Who can meet the expectations of the majority?

Najib-Razak-Barisan-Nasional

 

Malaysia’s thirteenth general elections (GE13) will be a battle of the coalitions, pitting the world’s most successful ruling coalition – the 13 party Barisan Nasional (BN/National Front) against the 4 year old, three party Pakatan Rakyat (PR/People’s Pact/People’s Alliance).

It is not easy to categorise the two opposing coalitions and its members as they are disparate, complex, and, with multiple agendas, often fractured. This is primarily the outcome of Malaysia’s recent history. The disparate regions and people that make up Malaysia today are, after all, an artificial construct whose only common denominator was that they were all subject to British Imperial power. A peninsular with 9 Malay kingdoms at the end of Asia’s land mass whose citizens were populated in majority by a polyglot of people from the Malay Archipelago, the Chinese and South Asian subcontinents, with a sprinkling of Arabs, Turks, remnants of past colonialists, various unique groups that were created through inter-marriages, and not to mention the many indigenous peoples aggregated together with two geographical entities on the island of Borneo, that is separated by 800 kilometres of the South China Sea, and whose people have greater cultural affinities with the peoples of the Philippines and Indonesia, and who themselves are disparate in culture, ethnicity and language.

However, all these societies did have one feature in common – feudalism. This was buttressed by British efforts to violently suppress progressive elements in the Malayan polity, preferring instead to hand over power after independence to conservative elements, primarily as a means to protect British interests. The feudalistic nature of these societies gave rise to what has become a very successful model of politics practised by the ruling coalition since the first elections before independence in 1955: Consociational politics, where the elites bargained and struck a deal where each group – first three, then rising to 14, now 13 political parties – had some share of political and economic power under the hegemonic power of the Malay and increasingly Islamised United Malays National Organisation (UMNO). This system has served BN well, chalking up electoral victory after victory at the past 12 general elections.
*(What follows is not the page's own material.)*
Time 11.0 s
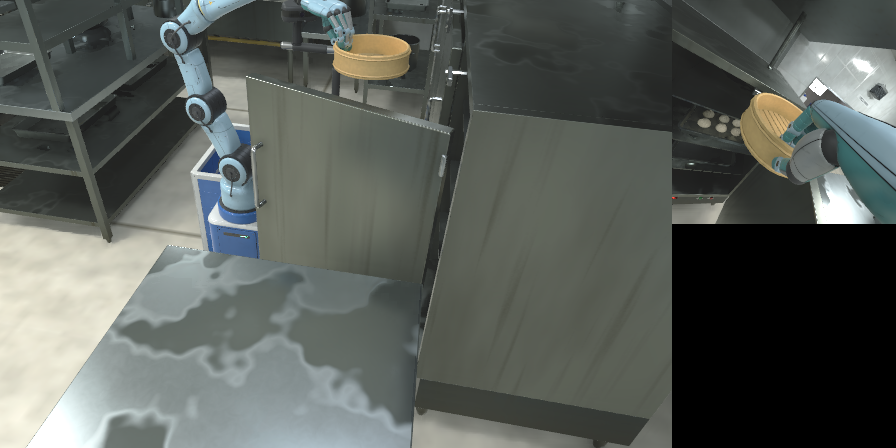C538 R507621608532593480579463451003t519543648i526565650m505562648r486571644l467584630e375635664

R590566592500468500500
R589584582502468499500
More importantly, the BN and its predecessor, the Alliance, were able to monopolise power because they were able to forge a ‘syncretism’ in their style of government i.e. governing via a variety of ideological orientations and political practises. The BN was successful not only because of its competent stewardship of the Malaysian economy but mainly because they were able to straddle competing (social, economic and political) interests within their coalition as well as address competing interests outside it by either co-opting them into BN, stifling them through draconian measures or skilfully manipulating these competing interests. The opposition parties and coalitions of the past were not able to successfully mount a challenge to the Alliance and BN partly because the electoral process and system was stacked against them, but also because the opposition parties could never successfully find a way to manage the competing interests that they each represented.

In the past decade or so, especially since the sacking of former Deputy Prime Minister Anwar Ibrahim and the East Asian Financial Crisis of 1997/98, the BN appears to have lost this unique ability to straddle the competing interests of its members and the communities they represent, while the opposition, led by, ironically, the sacked former Deputy Prime Minister, appears to be increasingly adroit at managing these tensions.

Therefore, one big question at GE13 is how the two coalitions are projecting themselves as true representatives of the people’s wishes, and how they go about addressing the key challenges that Malaysia as a country and Malaysians as a people face, in a way that satisfies the myriad competing interests.

The key reasons for widespread dissatisfaction with the present situation are manifold, but the key issues that both coalitions have to address are the rising living costs, demographic change, rapid urbanisation and increasingly uneasy race-relations.

The BN, in the past, has been very successful with their politics of development and key among these has been the reduction of absolute poverty to below three per cent and shaping Malaysia into a middle income economy by 1994 on the back of a low-cost, export-oriented economic model whilst at the same time creating a Malay middle class, primarily through the expansion of the public sector and government linked corporations (GLCs) jobs that is financed primarily through Malaysia’s revenue from non-renewable resources.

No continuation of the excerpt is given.